EC: Yes that’s number nine op so we gotta go back oh here we are Sterkrade there you are prior to that we’d done bombing exercise, three bombing exercise, a fighter affiliation exercise, that was at night when they used to attack your own aircraft your own aircraft attack us at night so so that they test your eyes testing how you operate in the darkness you know there you are Sterkrade number one Sterkrade it was in the Ruhr valley synthetic oil and it was a day trip and took flying time was five hours so be two and a half to Sterkrade and two and a half home and I’ve never lived this down [laughs] I saw these black puffs in the air black things you know [background unassociated conversation] and I said to someone I said the crew ‘cos everyone was excited you know our first op and it was a daylight op which was good because they did try and give you a daylight give you a bit of an idea what you were going to do I said ‘what’s all those black things out there skipper what are all the black things?’ and everyone started laughing it was bloody anti-aircraft exploding that’s how raw and I by the time I got to the thirty fourth op I didn’t need to ask [laughs]. So there you are that was my first op Sterkrade and then another daylight Cologne then a night now see still look we’d done eight operations there, I went to Cologne again in the Ruhr valley six hours ten at night then the next day on the 31st we were out practising beam approach that’s the forerunner of um er you know the pilots flew on the beam.

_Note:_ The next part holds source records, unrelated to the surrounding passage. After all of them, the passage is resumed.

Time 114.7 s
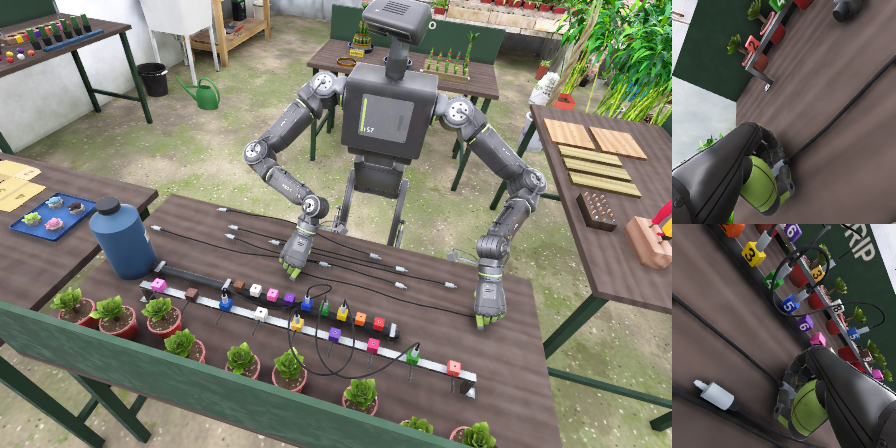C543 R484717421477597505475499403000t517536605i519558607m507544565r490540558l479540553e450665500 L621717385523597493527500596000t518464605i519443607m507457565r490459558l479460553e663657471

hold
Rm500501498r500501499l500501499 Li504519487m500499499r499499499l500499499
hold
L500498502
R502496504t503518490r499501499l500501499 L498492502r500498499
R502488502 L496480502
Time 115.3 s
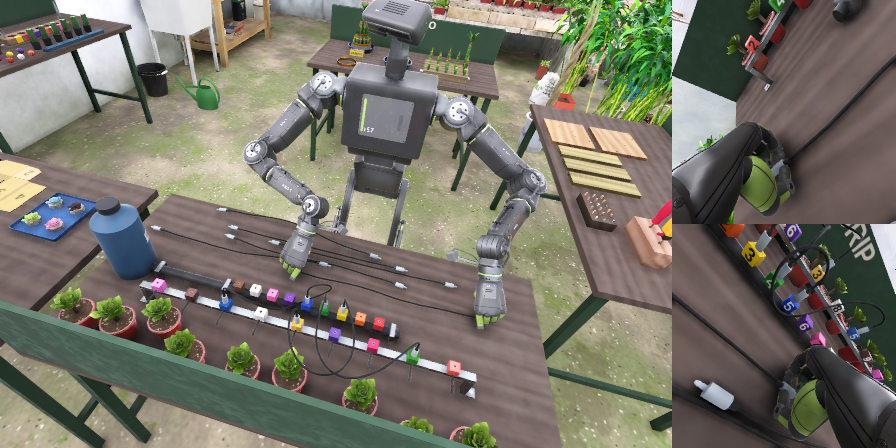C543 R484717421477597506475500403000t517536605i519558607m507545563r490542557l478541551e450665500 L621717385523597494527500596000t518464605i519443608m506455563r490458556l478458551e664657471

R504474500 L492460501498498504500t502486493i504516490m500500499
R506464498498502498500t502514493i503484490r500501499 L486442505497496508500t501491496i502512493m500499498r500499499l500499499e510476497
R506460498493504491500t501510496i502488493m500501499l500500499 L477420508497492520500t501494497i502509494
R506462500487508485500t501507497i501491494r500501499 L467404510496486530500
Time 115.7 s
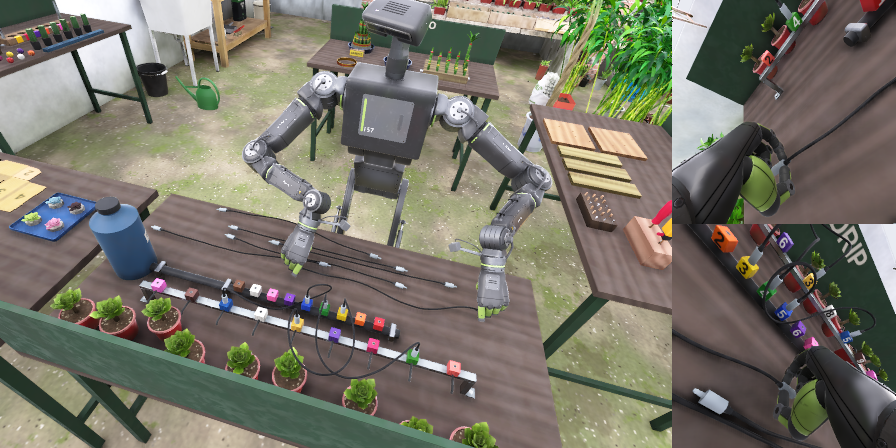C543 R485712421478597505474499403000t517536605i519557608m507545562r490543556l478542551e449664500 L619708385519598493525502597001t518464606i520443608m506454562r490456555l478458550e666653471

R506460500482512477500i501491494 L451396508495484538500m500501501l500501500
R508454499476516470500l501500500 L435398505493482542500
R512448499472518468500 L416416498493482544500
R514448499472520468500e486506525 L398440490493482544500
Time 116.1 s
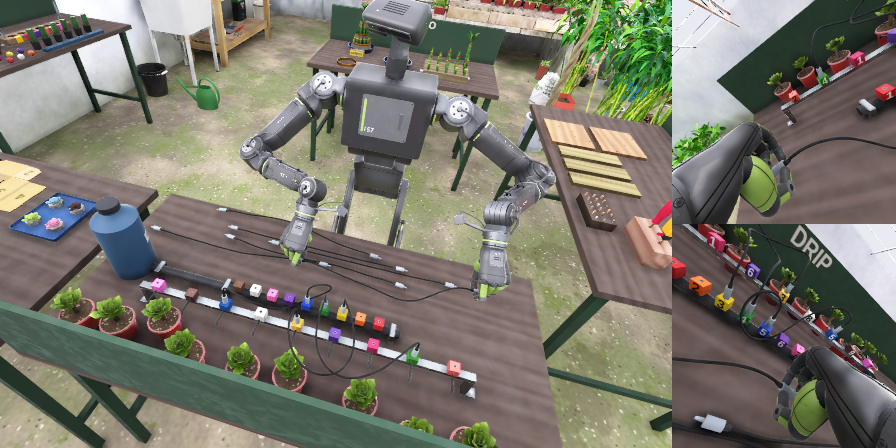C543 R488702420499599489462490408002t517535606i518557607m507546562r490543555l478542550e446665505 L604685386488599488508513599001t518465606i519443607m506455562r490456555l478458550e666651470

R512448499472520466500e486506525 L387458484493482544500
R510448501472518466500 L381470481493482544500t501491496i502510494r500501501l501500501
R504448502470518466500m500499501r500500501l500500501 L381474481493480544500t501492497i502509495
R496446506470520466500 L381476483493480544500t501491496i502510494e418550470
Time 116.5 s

AP: Instrument landing system is what it’s called now.
EC: It’s what?
AP: Instrument landing system ILS.
EC: That’s it yes, yes but–
AP: I see here –
EC: But you are out there doing your operations but it’s still training.
AP: Yes, yes. There’s an early return here can you remember much of that?
EC: Um early recall.
AP: Early return Essen on recall ok?
EC: Recall from Hannover that now because there’d be a few of them through here early recall from Hannover it would either be a fault in the aircraft, a fault with um pathfinders going in and couldn’t operate because it was ten tenths cloud so they’d say recall there’s no good carrying on, or um perhaps it was a wrong meteorological reading and they’ve given us two tenths cloud when we got there was ten tenths so they recalled ‘em you know, no good dropping ten thousand or two thousand tons of bombs on a city.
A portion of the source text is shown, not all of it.